These cases show that while a noncitizen living in the United States would be covered by constitutional protections, noncitizens stopped at the gates of Ellis Island were not. This was upheld in a 1905 Supreme Court decision dealing with the due process rights of a Chinese-American named Ju Toy. Writing for the majority, Justice Oliver Wendell Holmes declared that at stations like Ellis Island, an immigrant, “although physically within our boundaries, is to be regarded as if he had been stopped at the limit of our jurisdiction and kept there while his right to enter was under debate.”

In essence, the Court created a legal fiction that Ellis Island was not part of the United States. Immigrants arriving at Ellis Island may have thought they were on American soil, but by law they had not technically crossed the border until they were officially declared “free to land” by officials. Ellis Island had become the nation’s premier border; few immigrants standing in the Great Hall would have realized that, in the eyes of the courts, they were still on the wrong side of that border.

This peculiar legal situation brought up another issue. Is a child born to an immigrant woman detained at the hospital at Ellis Island and not yet legally admitted to the country, an American citizen? According to the Fourteenth Amendment, it would appear that the child would be. In granting citizenship to freed slaves, that amendment defined citizens as “persons born or naturalized in the United States, and subject to the jurisdiction thereof.” Hence the idea of birthright citizenship, that birth on American soil automatically conferred U.S. citizenship.

However, the Department of Commerce and Labor issued a legal memorandum stating that such a child would not receive automatic citizenship solely by being born at Ellis Island or any other inspection facility, if the mother had not yet been legally admitted to the country. Focusing on the words “subject to the jurisdiction,” officials argued that although the mother had offered her allegiance to the United States by attempting to enter the country, “her offer has been refused and she does not acquire even a momentary residence.”
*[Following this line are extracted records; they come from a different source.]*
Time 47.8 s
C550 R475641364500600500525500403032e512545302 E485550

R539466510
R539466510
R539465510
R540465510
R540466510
Such rulings, combined with Supreme Court precedents, would create a legal twilight zone around Ellis Island where immigrants had the potential for being trapped in limbo, having forsaken their native country and been rejected by their desired adoptive country. The creation of this legal fiction would pose challenges to American law, national security, and concepts of human rights for decades to come.

D
ESPITE THE SETBACKS
, W
ILLIAMS
would not completely give up on his monetary test. In March 1910, he was still announcing that “immigrants will not be allowed to land without funds adequate for their support until such time as they are likely to find employment.” He did not mention any specific dollar amount, but referred people to his earlier memo laying out the $25 rule. Williams was nothing if not stubborn. However, he needed to find other tools with which to weed out undesirable immigrants. Now officials began to focus more closely on immigrants who possessed “poor physiques” or were suffering from “low vitality.”
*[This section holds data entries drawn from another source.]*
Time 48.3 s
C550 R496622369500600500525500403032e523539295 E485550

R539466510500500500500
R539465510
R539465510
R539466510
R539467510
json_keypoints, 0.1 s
These supposedly weak and listless new immigrants would never make it in industrial America. Their lack of strength would mean unemployment and poverty. Some Americans believed that the poor physiques and low vitality of immigrants indicated a genetic disposition, not caused by environment or circumstances. Those genes would be passed down to their children and grandchildren, lowering the overall vitality and strength of the American people for generations to come.

In 1902, commissioner-general of immigration Frank Sargent warned William Williams that an immigrant should be excluded unless it “was positive from appearance and the physical condition of the aliens that they could immediately obtain employment, with good wages, whereby they could support themselves and not become public charges.” Hinting at a monetary test, Sargent wrote that, “sturdy Scotchmen, Irishmen, or Germans who land at Ellis Island with but a few dollars can enter immediately and find employment.” Those of other nationalities with little money, however, “should not be permitted to enter unless they produce satisfactory proof of their ability to work and support themselves.”
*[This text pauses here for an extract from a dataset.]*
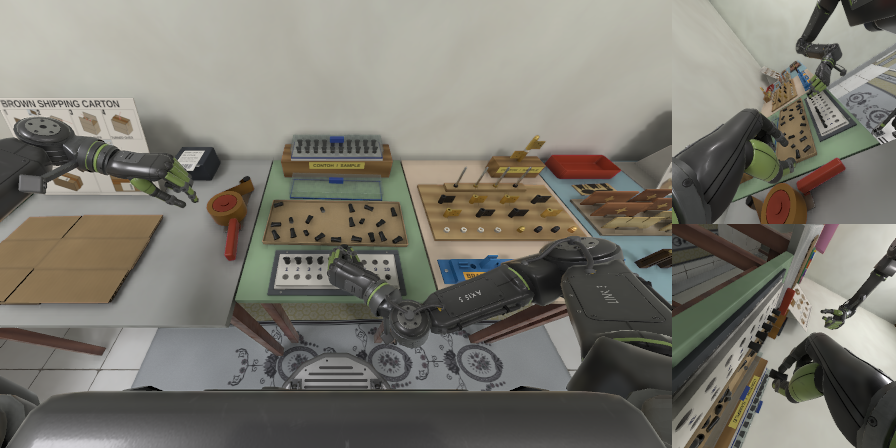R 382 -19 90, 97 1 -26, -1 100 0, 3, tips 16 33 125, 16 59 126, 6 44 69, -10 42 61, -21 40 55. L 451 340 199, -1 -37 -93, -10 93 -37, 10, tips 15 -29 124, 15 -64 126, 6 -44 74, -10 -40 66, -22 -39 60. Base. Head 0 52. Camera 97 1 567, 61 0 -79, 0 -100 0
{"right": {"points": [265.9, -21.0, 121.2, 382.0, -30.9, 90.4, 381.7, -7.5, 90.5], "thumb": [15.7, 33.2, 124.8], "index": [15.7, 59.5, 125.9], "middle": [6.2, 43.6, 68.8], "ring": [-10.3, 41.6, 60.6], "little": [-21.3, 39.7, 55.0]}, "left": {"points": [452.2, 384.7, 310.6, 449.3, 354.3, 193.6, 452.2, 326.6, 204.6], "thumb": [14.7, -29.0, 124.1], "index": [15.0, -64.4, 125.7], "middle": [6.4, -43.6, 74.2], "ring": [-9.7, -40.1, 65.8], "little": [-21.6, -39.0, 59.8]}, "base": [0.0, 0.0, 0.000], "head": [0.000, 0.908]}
Medical officials initially classified immigrants with “poor physique” as those suffering from what was called “chicken breast” or displaying symptoms of pulmonary tuberculosis, but not necessarily the disease itself. Immigration officials, however, wanted to stretch out the term to encompass a wider range of alleged physical defects.

Sargent defined a “poor physique” as those who were “undersized, poorly developed, with feeble heart action, arteries below standard size . . . physically degenerate.” An immigrant with a poor physique was not just more likely to become a public charge; he would also “transmit his undesirable qualities to his offspring.”

William Williams agreed that a broader interpretation of the term “poor physique” might achieve greater restriction within the law. “I am glad that you approve of my remarks as to the low vitality of many immigrants,” Williams wrote Prescott Hall. “I would like to see some steps taken to keep out immigrants who do not come up to some proper physical standard.”

He had been quite taken with an article written by Allan McLaughlin, a doctor at Ellis Island who noted that “thousands of immigrants of poor physique are recorded as such by the medical inspectors at Ellis Island.” The problem, as McLaughlin understood it, was that nothing in the law mandated that immigrants of poor physiques be excluded, therefore “this mere note of physical defect carries little significance under the present law, and the vast majority of them are admitted by the immigration authorities, because it does not appear that the physical defect noted will make the immigrant a public charge.”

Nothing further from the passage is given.